Words, giving vision,
like lenses for myopia
      -- Dad,
without whom life is
a blur, in his writing.

Thursday 11 August 2016

Untitled

Look, two hands
Whose twists wring out the cloth
And the bucket
Bucket full of black water
Like a closed piano.

The surface jumps and scowls
Like when a dead heart
Drops in blood
Like the moon upon
Sleepless rooms.

It spills and rolls,
Turns -- a head, there it is,
Shrunken, white,
Eyes blank, teeth looking out.
Standing I survey it.

Idea that'd agitated to clot:
A collage of feelings and events
Wherefore
A plaintive tune floats in time
From depths of the keyboard.

Tuesday 9 August 2016

Theatre review: Duets



The Stain, a three-women art troupe, certainly had on its mind expressions by two artistes in the creation of Duets. Conjugation, or the notion of it, is rife in Maude Davey's eight-member cast staging, although the raunchy production turns out to be a poignant portrait of the joys and pain of human intimacy.

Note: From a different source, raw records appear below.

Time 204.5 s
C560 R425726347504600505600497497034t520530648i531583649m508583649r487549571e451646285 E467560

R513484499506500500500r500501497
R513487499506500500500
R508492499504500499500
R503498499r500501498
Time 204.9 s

Held together by a palette of ballads and abstract dance, for an absent plot, the work reminds us that behind a world saturated by preoccupations with sex is ultimately a desire for connection.

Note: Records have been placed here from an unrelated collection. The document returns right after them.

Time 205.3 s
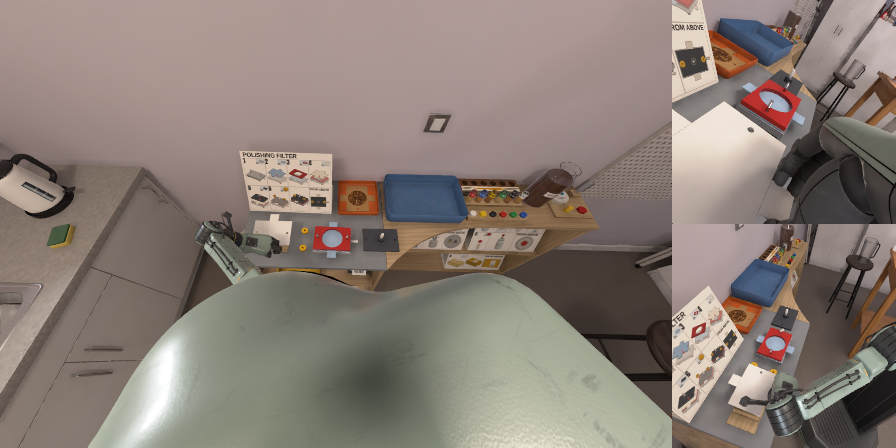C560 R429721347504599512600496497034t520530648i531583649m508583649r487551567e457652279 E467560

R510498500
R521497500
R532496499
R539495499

After a bitter break-up, (in a stirring group performance of Gotye's Somebody That I Used To Know), a woman (Francesca Sculli) calls her lover (Jo Franklin), and attempts at reconciliation under apparent talk of rolling-pins and Crisco and nakedness.

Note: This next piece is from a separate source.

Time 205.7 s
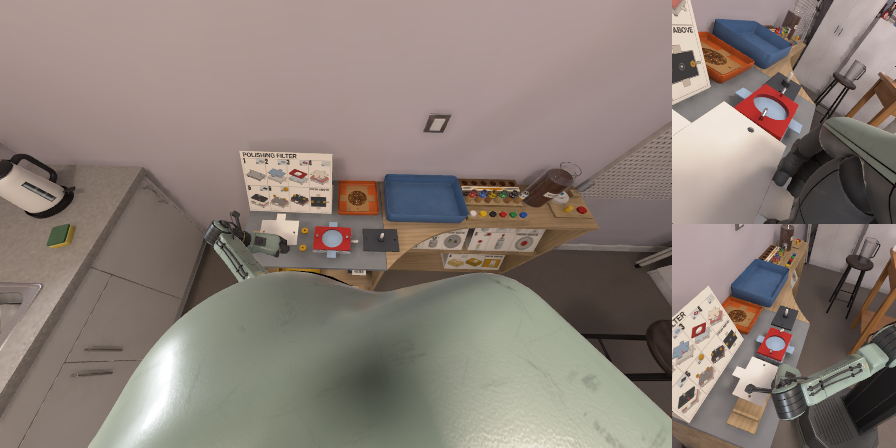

A wildly distracted woman (exceptional Sarah Ward), her head in a television-box that she changes channels again and again, further fills the space with songs of longing and of loss. Despite achieving orgasm with inanimate objects she goes on to seek closeness with the audience in a gesture that suggests perhaps the inadequacy of physical gratification.

There is a powerful message inside what first appears to be a sleazy framework (replete with bananas and apples and fake penises) made more potent by Herbz's dim and hazy set design -- enveloped in murky sheets of plastic, so that one feels as if they are looking through half-closed eyes -- and a soundscape in which Gen Bernstein's guitar and Genevieve Fry's harp strum heart-strings as achingly as they do the airwaves. The lighting is noteworthy, too, creating pulse and motion, like electricity shaking up your nerves.

It is The Huxley's final rendition, however, that cuts most keenly. Joined from wearing separate costumes attached by a long, red fabric at each other's chest, Will and Garrett Huxley show and sing of how love is a beautiful condition that comes with the inherent risk of being hurt by actions of the conjoined party.

Still, Duets ends (as it begins; in fact, is interwoven) with a sense of hope through Paula Russell whose graceful ballerina movements, accompanying a choice musical number, leaves you satisfied, with feelings of promise.

An enjoyable afternoon that combines mind and body, science and art, emotions and flesh.